Do credentialing examinations for nurses, such as the NCLEX-RN and specialty certification exams, put minority and foreign-educated candidates at a disadvantage? Or are these tests indeed culturally sensitive and fair to all who take them, regardless of race, ethnicity or national origin? There are no easy answers to this thorny question, which is currently the subject of much debate among minority nursing leaders.
One way the organizations that create these exams can maximize the chances of the playing field being level is to make sure nurses from culturally diverse backgrounds are involved in the test development process. The American Nurses Credentialing Center (ANCC), an ANA subsidiary that offers more than 40 certification exams in a wide range of specialties, is seeking qualified nurses of color to write examination items (questions) or to serve on content expert panels (CEPs) that review the items and develop test content outlines.
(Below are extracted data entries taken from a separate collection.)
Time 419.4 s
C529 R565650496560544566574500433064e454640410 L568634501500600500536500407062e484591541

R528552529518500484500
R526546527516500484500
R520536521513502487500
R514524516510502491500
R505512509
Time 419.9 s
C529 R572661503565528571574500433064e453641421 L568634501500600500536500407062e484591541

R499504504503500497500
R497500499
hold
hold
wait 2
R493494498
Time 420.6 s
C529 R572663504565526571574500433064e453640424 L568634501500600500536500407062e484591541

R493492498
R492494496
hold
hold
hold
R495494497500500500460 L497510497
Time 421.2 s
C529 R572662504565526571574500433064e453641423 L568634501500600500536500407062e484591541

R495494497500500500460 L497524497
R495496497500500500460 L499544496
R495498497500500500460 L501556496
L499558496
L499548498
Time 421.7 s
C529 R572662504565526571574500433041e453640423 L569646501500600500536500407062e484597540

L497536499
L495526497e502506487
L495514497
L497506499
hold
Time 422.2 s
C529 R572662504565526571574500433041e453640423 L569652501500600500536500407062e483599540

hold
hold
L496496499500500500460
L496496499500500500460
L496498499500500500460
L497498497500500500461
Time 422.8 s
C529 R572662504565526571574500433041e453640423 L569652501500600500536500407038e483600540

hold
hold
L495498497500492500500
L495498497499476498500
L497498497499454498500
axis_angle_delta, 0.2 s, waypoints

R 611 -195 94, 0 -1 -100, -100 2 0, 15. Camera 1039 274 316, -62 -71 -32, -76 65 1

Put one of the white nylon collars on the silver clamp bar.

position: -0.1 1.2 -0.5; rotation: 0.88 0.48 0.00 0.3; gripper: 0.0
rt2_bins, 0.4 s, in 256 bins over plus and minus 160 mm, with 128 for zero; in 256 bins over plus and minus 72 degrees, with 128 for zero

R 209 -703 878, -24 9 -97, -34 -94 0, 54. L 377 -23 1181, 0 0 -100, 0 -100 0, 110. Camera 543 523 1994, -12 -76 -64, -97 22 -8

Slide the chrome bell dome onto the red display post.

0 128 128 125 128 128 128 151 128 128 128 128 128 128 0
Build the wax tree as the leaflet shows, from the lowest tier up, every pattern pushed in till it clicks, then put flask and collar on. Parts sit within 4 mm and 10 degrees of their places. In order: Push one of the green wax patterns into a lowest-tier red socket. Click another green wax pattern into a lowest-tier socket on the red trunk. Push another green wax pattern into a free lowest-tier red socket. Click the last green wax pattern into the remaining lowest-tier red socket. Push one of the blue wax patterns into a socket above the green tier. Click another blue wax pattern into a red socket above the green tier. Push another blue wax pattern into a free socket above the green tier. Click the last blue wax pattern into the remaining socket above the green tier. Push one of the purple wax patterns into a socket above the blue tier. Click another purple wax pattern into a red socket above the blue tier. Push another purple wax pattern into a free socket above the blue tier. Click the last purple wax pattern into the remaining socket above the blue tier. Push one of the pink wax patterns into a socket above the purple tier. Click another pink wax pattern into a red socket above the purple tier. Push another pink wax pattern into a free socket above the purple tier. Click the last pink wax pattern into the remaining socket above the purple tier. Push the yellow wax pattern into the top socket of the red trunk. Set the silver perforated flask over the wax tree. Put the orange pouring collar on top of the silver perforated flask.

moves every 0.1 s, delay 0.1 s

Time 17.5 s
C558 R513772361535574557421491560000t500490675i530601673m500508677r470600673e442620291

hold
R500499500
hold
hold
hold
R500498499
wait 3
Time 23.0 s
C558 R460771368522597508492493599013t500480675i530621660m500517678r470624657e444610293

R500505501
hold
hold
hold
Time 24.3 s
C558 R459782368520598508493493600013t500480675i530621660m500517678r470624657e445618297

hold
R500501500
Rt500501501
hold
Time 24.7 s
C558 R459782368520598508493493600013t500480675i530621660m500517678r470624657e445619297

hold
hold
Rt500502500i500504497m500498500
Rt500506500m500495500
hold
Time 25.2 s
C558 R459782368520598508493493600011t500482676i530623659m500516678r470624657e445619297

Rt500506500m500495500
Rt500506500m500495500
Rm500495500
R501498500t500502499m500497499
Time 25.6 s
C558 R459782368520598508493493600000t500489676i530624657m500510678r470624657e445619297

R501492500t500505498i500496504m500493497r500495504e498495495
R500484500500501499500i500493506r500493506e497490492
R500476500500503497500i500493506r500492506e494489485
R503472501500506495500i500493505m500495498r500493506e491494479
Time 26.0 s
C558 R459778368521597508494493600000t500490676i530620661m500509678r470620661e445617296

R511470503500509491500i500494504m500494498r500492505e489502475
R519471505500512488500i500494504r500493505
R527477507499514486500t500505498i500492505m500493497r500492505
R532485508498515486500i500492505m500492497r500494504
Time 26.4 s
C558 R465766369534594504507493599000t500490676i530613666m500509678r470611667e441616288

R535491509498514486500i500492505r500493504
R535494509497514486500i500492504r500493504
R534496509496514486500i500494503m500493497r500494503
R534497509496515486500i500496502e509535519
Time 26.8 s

Item writers and reviewers don’t have to be academics or have test development experience, but they must be certified in their nursing specialty.
Why is it so important to have more racial and ethnic minority nurses serving in these capacities? “One of the advantages of having minority nurses involved in developing exams is that they can look for bias [in questions] against a particular group,” says Dr. David Paulson, ANCC’s director of Measurement Services. The CEPs generally convene twice a year for three-day test review workshops in Washington, D.C. At these workshops, Paulson explains, “if any cultural or ethnic issues come up regarding a test question, it is helpful to have minority nurses represented there to discuss any items that may be biased.”
Item writers participate in an intensive three-day training session in Washington (all expenses paid). They are then required to research, write and submit 80 exam questions over a one-year period. Content expert panel members must attend the review workshops plus participate in approximately three conference calls a year. Some at-home review work may also be required. While writers and reviewers are not paid for their services, they do receive a substantial reduction in the number of continuing education contact hours required for their recertification.